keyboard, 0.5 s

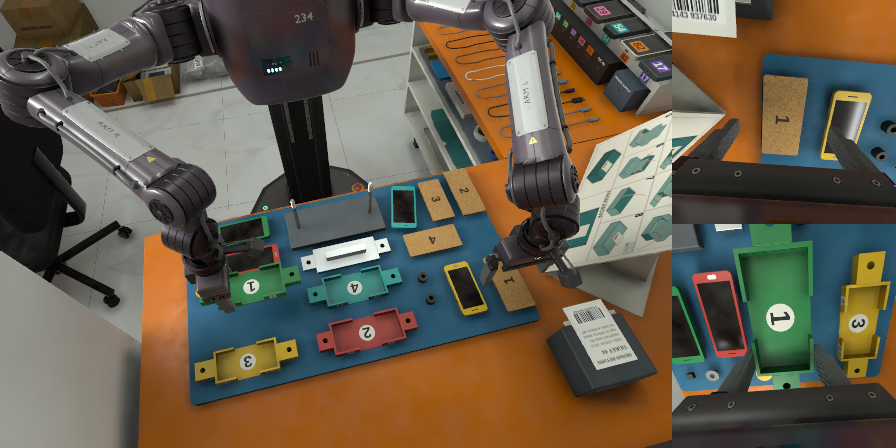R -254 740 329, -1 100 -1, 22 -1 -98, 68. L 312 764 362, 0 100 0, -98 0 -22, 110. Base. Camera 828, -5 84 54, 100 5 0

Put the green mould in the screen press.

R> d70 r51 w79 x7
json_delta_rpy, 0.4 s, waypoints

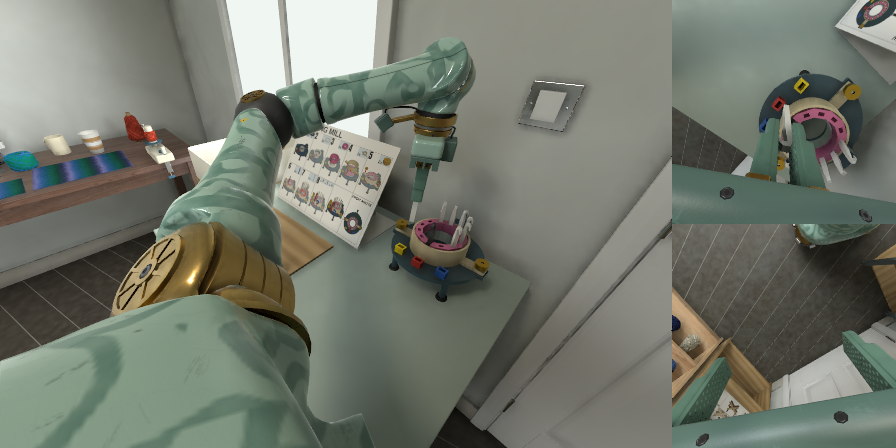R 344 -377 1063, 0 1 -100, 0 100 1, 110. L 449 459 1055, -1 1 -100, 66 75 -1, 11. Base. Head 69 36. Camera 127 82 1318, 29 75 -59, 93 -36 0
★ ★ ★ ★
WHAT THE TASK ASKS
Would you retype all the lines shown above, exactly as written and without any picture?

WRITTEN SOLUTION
keyboard, 0.5 s

R -254 740 329, -1 100 -1, 22 -1 -98, 68. L 312 764 362, 0 100 0, -98 0 -22, 110. Base. Camera 828, -5 84 54, 100 5 0

Put the green mould in the screen press.

R> d70 r51 w79 x7
json_delta_rpy, 0.4 s, waypoints

R 344 -377 1063, 0 1 -100, 0 100 1, 110. L 449 459 1055, -1 1 -100, 66 75 -1, 11. Base. Head 69 36. Camera 127 82 1318, 29 75 -59, 93 -36 0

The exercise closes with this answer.